I’m Getting Divorce and Haven’t Worked in 15 Years. Do I Have to Look For a Job?
It depends, there are many variables at hand and your situation should be thoroughly discussed with an attorney. In any divorce situation, employment and income can tie into dealing with issues of maintenance (alimony), under C.R.S. 14-10-114, and child support, if there are children of the marriage.
Pursuant to both the alimony and child support statutes, there is a presumption that when either is an issue in a divorce, or any family law case, each party should be employed commensurate with his or her experience and skill set. However, in reality, life and circumstances can get in the way such that there are legitimate reasons that a party to a case is not working or will not be required to work.
Answering the specific question at hand, a court is going to assess the facts and circumstances of the specific marriage. After 15 years out of the work force, a court is going to first ascertain why. A court is also going to inquire as to what field or job the spouse held prior to leaving the work force.

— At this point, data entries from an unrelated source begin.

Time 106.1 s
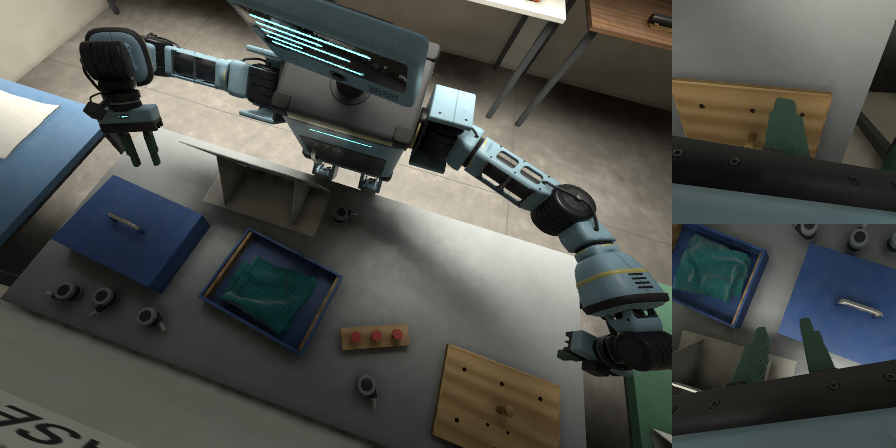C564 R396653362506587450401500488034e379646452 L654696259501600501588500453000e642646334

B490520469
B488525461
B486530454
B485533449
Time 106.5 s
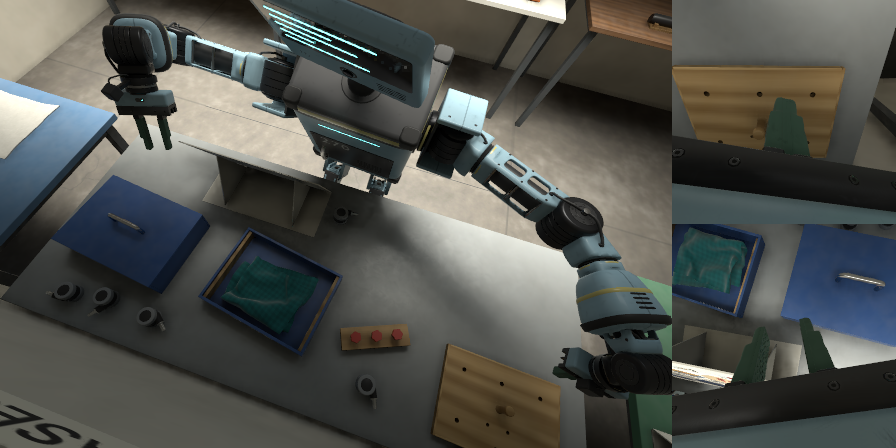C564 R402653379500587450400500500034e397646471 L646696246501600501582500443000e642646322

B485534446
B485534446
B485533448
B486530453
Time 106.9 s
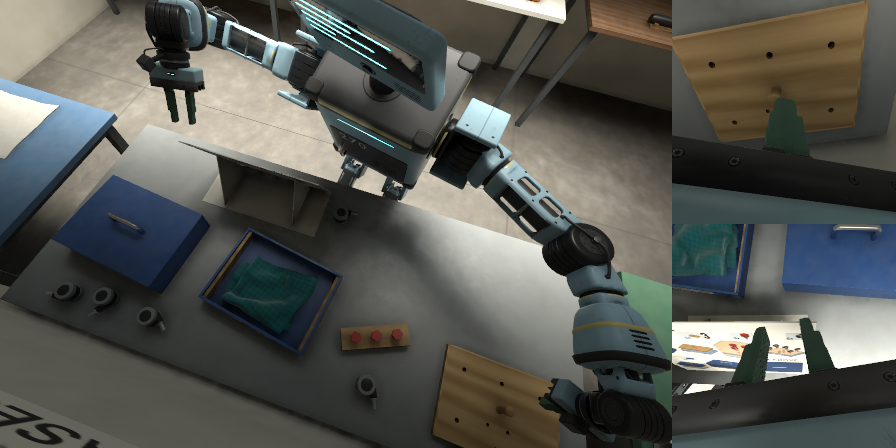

This will also include inquiry in terms of past salary. Likewise, education level will also be an issue which is looked at.
Generally, a court is going to understand that in most professions, 15 years out of the workforce is a long time and that with some professions a person cannot just jump right back in. Rather, there may need to be retraining to get back into a specific field, such as IT or nursing. In some instances, there may be licensing issues also necessitating courses, testing, etc., such as in the real estate or teaching field. Each case is different and to just presume a person can instantaneously get back to where they were from an earning capacity standpoint is unrealistic.
Additionally, things like age and market demands can also have an impact. As we get older, it may be much more difficult to find work. Though certainly unstated for legal reasons, companies may be much less likely to hire someone at 46 years of age who has not worked for 15 years when there are people in their 20’s or 30’s ready to take a job at a lower rate of pay. Moreover, some industries that may have been viable 15 years ago may be on their way to becoming obsolete. Thus, competition for employment in that industry may be fierce, or it might not make sense to look for work in that dying field.
At the outset of a divorce or other family law case in which employment and income are at issue, the first step is to assess your situation with your Denver family law lawyer to determine what makes sense. At the same time, it is important to strategically look at the next steps. In any alimony or child support case, a court can attribute or “impute” income to a person based on their abilities. However, statute also authorizes a potential pass for people who are endeavoring to make a good faith career change. As such, going back to school, whether for a degree (or higher degree) or retraining may be viewed as a legitimate reason to not go back to work right away.
Other instances which might alleviate the duty to look for work or be employed to the best of your abilities might be caring for a young child or a child with special needs. However, absent special circumstances, the presumption will be that a person needs to be looking for work. Generally, we recommend that within a reasonable time of a case starting that our clients in this situation start looking for work in line with their skills and circumstances. They may find work or they may not. They may find work that isn’t their ideal or best job, but must be taken out of necessity. Certainly a job might be accepted while a person also continues to look for a better one. They key to proving employability is the ability to demonstrate job search efforts. As such, we advise our clients to actively look for a job and to document everything. Keep a log of jobs applied for, including date, employer, and salary range. Keep any and all inquiries and acceptance or rejection letters. If ultimately no job, or no great job, is found, at least it can be demonstrated to the court that you are trying. In turn, a court is much less likely to impute a higher income. The norm would be that a court will at least impute Colorado minimum wage, absent a disability.